Below I provide the portion of the output. I print out the input dimension before calling the loss.module.sample_elbo and that should have the batch_size x no_variables (which is correctly printed out). However, inside the model's forward map it should print out the dimensions of each smaller batch taken by each of the GPU so it should have printed out 8 lines as 'In Model: input size torch.Size([2, 13])'. But apparently, it is only putting data on one GPU.

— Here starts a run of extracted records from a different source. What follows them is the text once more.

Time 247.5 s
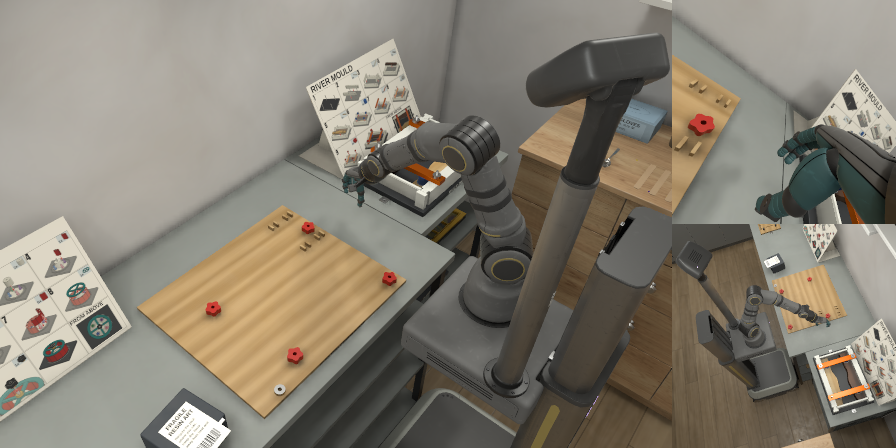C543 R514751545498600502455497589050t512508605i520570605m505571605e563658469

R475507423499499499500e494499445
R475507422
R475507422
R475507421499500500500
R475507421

Could you please let me know what needs to be done for this to work on multiple GPUs? FYI: I use the methods suggested here to check whether multiple GPUs are actually being used for processing the input batch.

Let's use 8 GPUs!
Outside: input size torch.Size([16, 13])
        In Model: input size torch.Size([16, 13])
Outside: input size torch.Size([16, 13])
        In Model: input size torch.Size([16, 13])
Outside: input size torch.Size([16, 13])
        In Model: input size torch.Size([16, 13])
Outside: input size torch.Size([16, 13])
        In Model: input size torch.Size([16, 13])
Outside: input size torch.Size([16, 13])
        In Model: input size torch.Size([16, 13])
Outside: input size torch.Size([16, 13])
        In Model: input size torch.Size([16, 13])
Outside: input size torch.Size([16, 13])
        In Model: input size torch.Size([16, 13])
Outside: input size torch.Size([16, 13])
        In Model: input size torch.Size([16, 13])
Outside: input size torch.Size([16, 13])
        In Model: input size torch.Size([16, 13])

[piEsposito]

That is still not on our roadmap, and I think that the probabilistic layers do not implement all the needed inferfaces to comply with Torch DataParallel. if you want to work on that, it would be much appreciated.

[jsanket123]

Hey thanks for getting back to me. I was able to implement my model in a parallelized way. It definitely takes lots of restructuring than what we normally do for one GPU. This is my current work so I will not be releasing it until I go through the review process for my paper.